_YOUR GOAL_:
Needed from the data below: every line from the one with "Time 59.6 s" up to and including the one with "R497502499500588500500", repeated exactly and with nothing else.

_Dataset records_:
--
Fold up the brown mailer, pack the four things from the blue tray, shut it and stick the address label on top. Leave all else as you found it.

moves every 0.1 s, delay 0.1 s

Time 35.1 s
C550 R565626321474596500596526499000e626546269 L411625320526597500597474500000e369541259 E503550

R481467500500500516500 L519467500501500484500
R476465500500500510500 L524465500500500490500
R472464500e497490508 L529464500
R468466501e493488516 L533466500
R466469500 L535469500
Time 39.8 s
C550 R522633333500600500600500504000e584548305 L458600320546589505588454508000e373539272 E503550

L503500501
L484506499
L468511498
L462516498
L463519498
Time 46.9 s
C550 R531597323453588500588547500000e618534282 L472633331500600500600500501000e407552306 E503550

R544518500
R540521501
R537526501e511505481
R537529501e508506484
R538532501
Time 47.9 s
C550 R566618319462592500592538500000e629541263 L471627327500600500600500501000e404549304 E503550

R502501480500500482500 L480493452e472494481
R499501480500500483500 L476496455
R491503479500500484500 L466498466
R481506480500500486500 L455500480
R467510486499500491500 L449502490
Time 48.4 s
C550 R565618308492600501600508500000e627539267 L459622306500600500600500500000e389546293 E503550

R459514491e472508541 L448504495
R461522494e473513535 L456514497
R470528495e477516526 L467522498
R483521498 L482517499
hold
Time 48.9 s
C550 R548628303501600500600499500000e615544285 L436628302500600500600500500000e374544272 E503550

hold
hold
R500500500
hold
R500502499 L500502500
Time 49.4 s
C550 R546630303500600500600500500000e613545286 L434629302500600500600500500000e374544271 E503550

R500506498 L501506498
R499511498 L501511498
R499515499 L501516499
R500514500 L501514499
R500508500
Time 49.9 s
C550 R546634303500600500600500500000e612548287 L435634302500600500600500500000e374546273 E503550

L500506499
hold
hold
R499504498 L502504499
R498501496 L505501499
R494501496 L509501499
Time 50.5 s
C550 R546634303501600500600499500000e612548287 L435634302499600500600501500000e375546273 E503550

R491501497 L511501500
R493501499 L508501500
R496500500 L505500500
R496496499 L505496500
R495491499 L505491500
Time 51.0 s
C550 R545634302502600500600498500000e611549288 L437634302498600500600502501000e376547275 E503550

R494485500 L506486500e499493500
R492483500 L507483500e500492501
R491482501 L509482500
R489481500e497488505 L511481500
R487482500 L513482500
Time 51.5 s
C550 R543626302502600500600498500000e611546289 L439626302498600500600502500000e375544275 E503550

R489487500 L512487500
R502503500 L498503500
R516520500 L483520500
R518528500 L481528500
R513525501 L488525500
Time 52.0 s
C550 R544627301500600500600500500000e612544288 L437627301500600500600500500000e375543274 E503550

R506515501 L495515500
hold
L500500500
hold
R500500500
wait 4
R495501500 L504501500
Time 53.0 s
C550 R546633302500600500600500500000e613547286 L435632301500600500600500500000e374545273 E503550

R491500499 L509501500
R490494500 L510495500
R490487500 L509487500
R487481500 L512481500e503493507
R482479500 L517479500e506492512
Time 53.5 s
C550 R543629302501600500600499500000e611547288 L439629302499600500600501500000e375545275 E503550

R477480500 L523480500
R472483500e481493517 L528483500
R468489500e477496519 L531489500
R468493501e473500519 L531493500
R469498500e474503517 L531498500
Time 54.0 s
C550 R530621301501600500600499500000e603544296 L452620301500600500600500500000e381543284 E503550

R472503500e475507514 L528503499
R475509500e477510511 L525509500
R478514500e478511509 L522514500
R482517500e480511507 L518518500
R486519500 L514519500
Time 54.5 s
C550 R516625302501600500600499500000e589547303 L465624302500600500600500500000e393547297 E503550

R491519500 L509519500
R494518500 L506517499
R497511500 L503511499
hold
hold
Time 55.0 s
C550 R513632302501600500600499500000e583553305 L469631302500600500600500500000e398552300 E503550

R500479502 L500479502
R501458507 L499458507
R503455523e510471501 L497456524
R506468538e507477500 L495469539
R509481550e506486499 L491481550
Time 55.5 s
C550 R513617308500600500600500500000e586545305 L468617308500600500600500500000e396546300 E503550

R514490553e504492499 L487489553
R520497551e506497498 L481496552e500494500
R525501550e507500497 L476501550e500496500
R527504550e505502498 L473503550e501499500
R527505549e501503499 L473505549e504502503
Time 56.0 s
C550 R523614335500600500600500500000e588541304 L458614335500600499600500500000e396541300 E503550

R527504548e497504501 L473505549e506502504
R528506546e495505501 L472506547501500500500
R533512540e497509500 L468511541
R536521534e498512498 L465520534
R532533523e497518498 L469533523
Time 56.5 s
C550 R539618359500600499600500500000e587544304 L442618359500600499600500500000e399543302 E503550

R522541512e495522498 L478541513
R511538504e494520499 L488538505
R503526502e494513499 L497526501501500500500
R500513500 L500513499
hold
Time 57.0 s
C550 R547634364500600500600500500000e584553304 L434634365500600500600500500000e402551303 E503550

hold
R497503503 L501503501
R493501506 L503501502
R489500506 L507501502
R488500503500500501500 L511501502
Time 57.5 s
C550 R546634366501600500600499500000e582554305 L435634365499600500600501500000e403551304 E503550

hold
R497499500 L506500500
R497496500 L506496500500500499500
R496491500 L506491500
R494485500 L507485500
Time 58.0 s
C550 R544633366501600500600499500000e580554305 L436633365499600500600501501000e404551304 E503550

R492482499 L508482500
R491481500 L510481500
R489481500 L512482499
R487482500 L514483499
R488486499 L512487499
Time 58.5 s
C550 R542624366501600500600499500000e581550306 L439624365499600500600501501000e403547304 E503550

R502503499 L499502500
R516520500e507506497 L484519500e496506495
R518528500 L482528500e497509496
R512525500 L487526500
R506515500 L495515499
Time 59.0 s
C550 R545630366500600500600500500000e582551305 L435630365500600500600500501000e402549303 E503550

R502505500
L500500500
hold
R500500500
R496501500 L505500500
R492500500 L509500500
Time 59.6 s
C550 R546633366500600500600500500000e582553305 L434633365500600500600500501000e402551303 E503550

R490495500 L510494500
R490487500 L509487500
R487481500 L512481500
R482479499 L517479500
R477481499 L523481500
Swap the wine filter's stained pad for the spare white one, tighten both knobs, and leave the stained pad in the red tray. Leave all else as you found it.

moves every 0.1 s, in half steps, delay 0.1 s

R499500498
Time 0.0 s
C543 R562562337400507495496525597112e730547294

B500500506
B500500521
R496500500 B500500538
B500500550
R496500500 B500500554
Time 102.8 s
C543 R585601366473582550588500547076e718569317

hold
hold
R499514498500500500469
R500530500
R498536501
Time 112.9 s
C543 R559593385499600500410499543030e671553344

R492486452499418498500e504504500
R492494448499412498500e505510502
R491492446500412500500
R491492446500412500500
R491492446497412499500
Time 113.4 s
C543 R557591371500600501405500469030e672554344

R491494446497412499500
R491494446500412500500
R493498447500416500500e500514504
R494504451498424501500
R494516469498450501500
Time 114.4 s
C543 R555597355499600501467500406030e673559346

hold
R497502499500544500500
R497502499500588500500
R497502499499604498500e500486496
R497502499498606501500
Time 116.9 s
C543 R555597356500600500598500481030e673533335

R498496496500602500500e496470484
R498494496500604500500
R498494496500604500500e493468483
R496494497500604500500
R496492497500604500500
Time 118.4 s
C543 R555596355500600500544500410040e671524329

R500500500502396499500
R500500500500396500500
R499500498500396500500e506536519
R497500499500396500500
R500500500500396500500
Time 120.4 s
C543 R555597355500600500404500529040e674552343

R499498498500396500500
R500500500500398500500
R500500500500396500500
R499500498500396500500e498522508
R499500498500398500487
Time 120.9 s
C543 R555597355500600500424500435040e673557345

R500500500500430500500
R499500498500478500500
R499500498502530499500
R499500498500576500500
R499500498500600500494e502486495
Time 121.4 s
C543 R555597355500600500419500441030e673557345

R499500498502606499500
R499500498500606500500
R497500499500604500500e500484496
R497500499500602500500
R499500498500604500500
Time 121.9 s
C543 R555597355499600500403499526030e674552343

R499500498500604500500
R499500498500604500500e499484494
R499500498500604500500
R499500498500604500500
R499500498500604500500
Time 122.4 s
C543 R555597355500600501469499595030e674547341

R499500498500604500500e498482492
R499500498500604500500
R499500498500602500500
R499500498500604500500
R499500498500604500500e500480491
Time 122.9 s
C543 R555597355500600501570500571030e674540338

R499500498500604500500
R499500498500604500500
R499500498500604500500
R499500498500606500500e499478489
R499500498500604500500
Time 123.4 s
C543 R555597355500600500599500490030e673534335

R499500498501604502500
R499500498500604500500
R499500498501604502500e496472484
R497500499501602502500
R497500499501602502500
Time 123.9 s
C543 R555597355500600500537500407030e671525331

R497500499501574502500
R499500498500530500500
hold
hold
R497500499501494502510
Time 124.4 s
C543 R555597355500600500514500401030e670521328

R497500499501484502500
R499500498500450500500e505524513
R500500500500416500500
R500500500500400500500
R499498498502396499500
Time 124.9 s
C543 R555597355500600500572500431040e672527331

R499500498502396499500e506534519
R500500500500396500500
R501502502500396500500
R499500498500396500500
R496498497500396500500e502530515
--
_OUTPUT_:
Time 59.6 s
C550 R546633366500600500600500500000e582553305 L434633365500600500600500501000e402551303 E503550

R490495500 L510494500
R490487500 L509487500
R487481500 L512481500
R482479499 L517479500
R477481499 L523481500
Swap the wine filter's stained pad for the spare white one, tighten both knobs, and leave the stained pad in the red tray. Leave all else as you found it.

moves every 0.1 s, in half steps, delay 0.1 s

R499500498
Time 0.0 s
C543 R562562337400507495496525597112e730547294

B500500506
B500500521
R496500500 B500500538
B500500550
R496500500 B500500554
Time 102.8 s
C543 R585601366473582550588500547076e718569317

hold
hold
R499514498500500500469
R500530500
R498536501
Time 112.9 s
C543 R559593385499600500410499543030e671553344

R492486452499418498500e504504500
R492494448499412498500e505510502
R491492446500412500500
R491492446500412500500
R491492446497412499500
Time 113.4 s
C543 R557591371500600501405500469030e672554344

R491494446497412499500
R491494446500412500500
R493498447500416500500e500514504
R494504451498424501500
R494516469498450501500
Time 114.4 s
C543 R555597355499600501467500406030e673559346

hold
R497502499500544500500
R497502499500588500500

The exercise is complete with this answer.